Bukan hanya soal rasa, Es Brasil adalah kenangan. Bagi Kripti, warga Semarang yang rutin mudik ke Purwokerto, Es Brasil bukan sekadar jajanan.
“Setiap ke Purwokerto, pasti mampir ke sini, Es Brasil itu kenangan masa kecil, Rarasanya enak, manisnya pas, ada ketan hitam, kacang ijo. Gak bisa dilupakan,” katanya sambil tersenyum, menggenggam es kotak berbalut styrofoam.
Intan Paramatha, warga Cilacap, juga mengungkapkan hal yang sama. Ia mengenal Es Brasil sejak masih balita.
“Rasanya itu beda, kayak ada sensasi crispy tapi tetap seger, ini jajanan legend dari SD sampai sekarang, dulu seribuan, sekarang naik jadi Rp3.000an, masih murah,” tuturnya sambil tertawa.
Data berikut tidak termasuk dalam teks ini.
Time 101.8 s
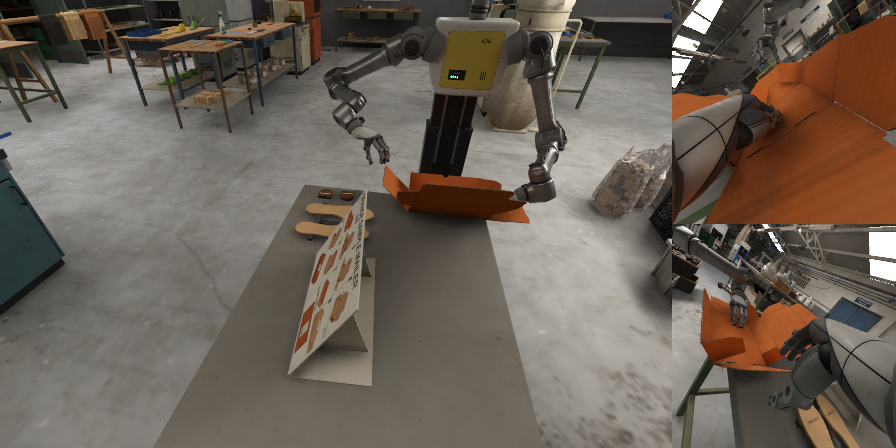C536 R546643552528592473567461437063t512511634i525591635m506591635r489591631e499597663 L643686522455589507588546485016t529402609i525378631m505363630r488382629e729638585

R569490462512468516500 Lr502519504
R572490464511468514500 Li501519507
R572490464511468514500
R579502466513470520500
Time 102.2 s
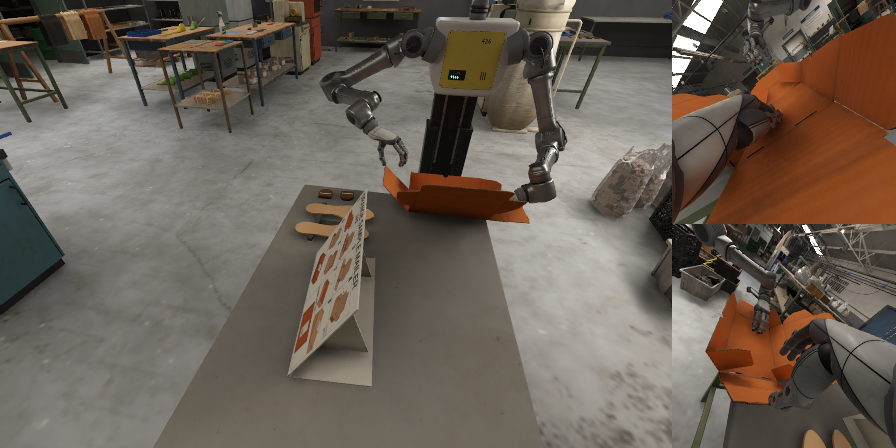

3. Bertahan dengan produksi tradisional

Di tengah gempuran mesin canggih, Es Brasil tetap setia dengan metode tradisional. Mulai dari proses pengikatan es lilin pakai tali rafia, pengepakan kotak dengan lilin, hingga proses sortir bahan baku dari kelapa, kacang hijau, hingga kolang kaling semua dilakukan dengan cermat dan manual.
“Sebagian pakai mesin, tapi banyak juga yang manual. Itu yang bikin cita rasanya khas,” jelas Aldo manager umum Es Brasil.
Ragam varian pun bertambah. Mulai dari es lilin, es kotak, stik, hingga cup. Rasa-rasa lokal seperti kelapa muda, durian, ketan hitam, kolang-kaling, dan kacang hijau masih mendominasi. Harga pun bervariasi, mulai Rp1.500 hingga Rp12 ribu tergantung jenis dan ukuran.
Bagi banyak orang, membeli Es Brasil bukan sekadar jajan, tapi juga membawa pulang potongan cerita masa lalu. Selain dimakan di tempat, pelanggan bisa membawa pulang dalam kemasan styrofoam sebagai oleh oleh khas Purwokerto.